The national average price for a gallon of regular gasoline fell below $4 on Thursday for the first time since late March, as the United States and Iran signed an agreement to reopen the Strait of Hormuz and end hostilities.
According to The New York Times, AAA recorded the national average at $3.999 per gallon, a drop of roughly three cents from Wednesday’s $4.03. GasBuddy, a separate tracking service, put the price at around $3.98. Among the 28 states that had already crossed the $4 threshold downward, Indiana recorded the cheapest statewide figure at $3.40.
Despite the milestone, gas prices remain about a third higher than before the war began, and experts say a return to pre-war levels is unlikely any time soon. Before the first U.S.-Israeli strikes on Iran in late February, the national average hovered just below $3 a gallon. Prices peaked at $4.56 on May 21 as Middle East energy supplies tightened and crude oil briefly approached $120 a barrel.
Restoring normal tanker traffic through the strait is a process that could stretch three to four months, Kpler lead oil analyst Matt Smith told CNN, with rebuilding the stockpiles drained by the conflict requiring still more time beyond that. Regional energy infrastructure compounded the problem: refineries and production sites went largely offline as the fighting disrupted supply lines, and damage to some facilities means bringing them back to capacity will require additional time.
Even with crude prices falling, gasoline prices tend to drop more slowly than they rise. Tom Kloza, an independent oil analyst who advises Gulf Oil, invoked a long-standing industry saying: “There’s an old expression — gas prices go up like a rocket and come down like a feather.” Since the May 21 high, pump prices have eased at a pace of roughly two cents per day — a crawl relative to the more than one-dollar surge that hit consumers in the opening weeks of the conflict.

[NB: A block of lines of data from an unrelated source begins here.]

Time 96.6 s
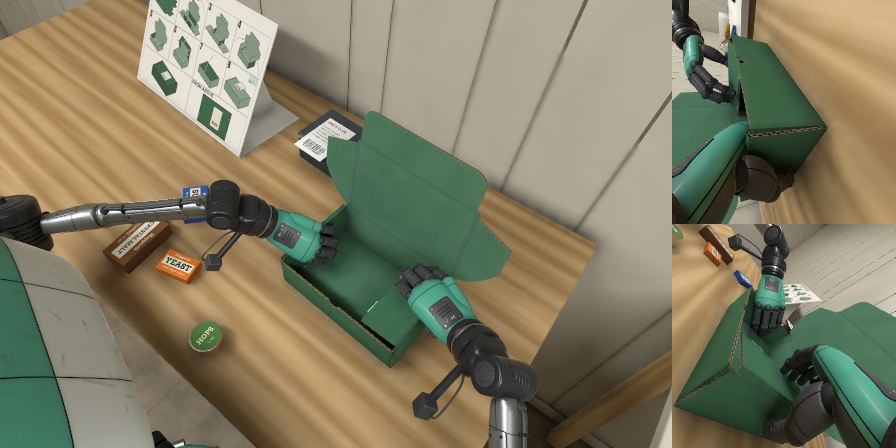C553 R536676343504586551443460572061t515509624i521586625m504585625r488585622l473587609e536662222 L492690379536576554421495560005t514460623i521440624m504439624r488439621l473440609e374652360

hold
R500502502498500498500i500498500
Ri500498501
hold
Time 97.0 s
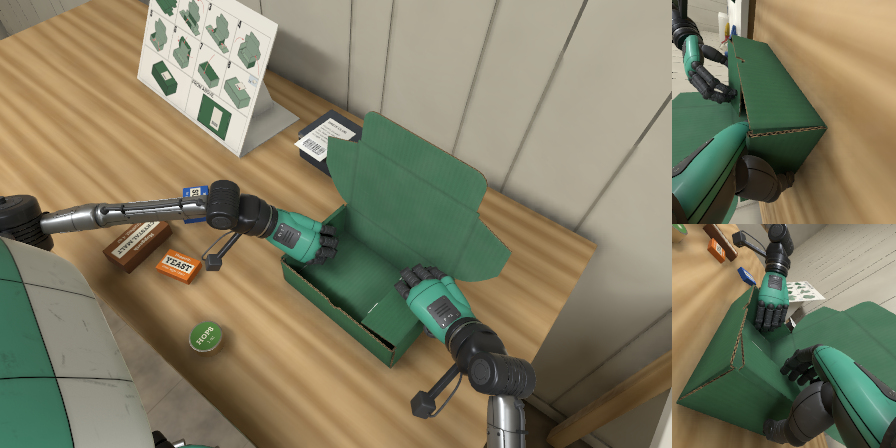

Futures markets, which exert the greatest pull on what consumers pay at the pump, are not pricing crude back below the pre-war $70-per-barrel mark at any point this decade. Analysts note that global fuel stockpiles have been drawn down to multi-decade lows, raising the prospect of another run above $4 at the pump as summer driving demand builds. Dan Pickering, who founded Pickering Energy Partners and serves as its chief investment officer, put the outlook plainly: “We’ll figure out what the new normal is. But it isn’t going to be $2.85 gasoline.”
The U.S.-Iran memorandum of understanding, which President Donald Trump warned is “not final” and could be reversed if Iran does not comply, halts hostilities for 60 days while creating a framework for follow-on talks. Tanker traffic in the strait resumed earlier this week, with at least three Iranian vessels clearing the U.S. Navy blockade — the first outbound shipments since the blockade was imposed two months ago.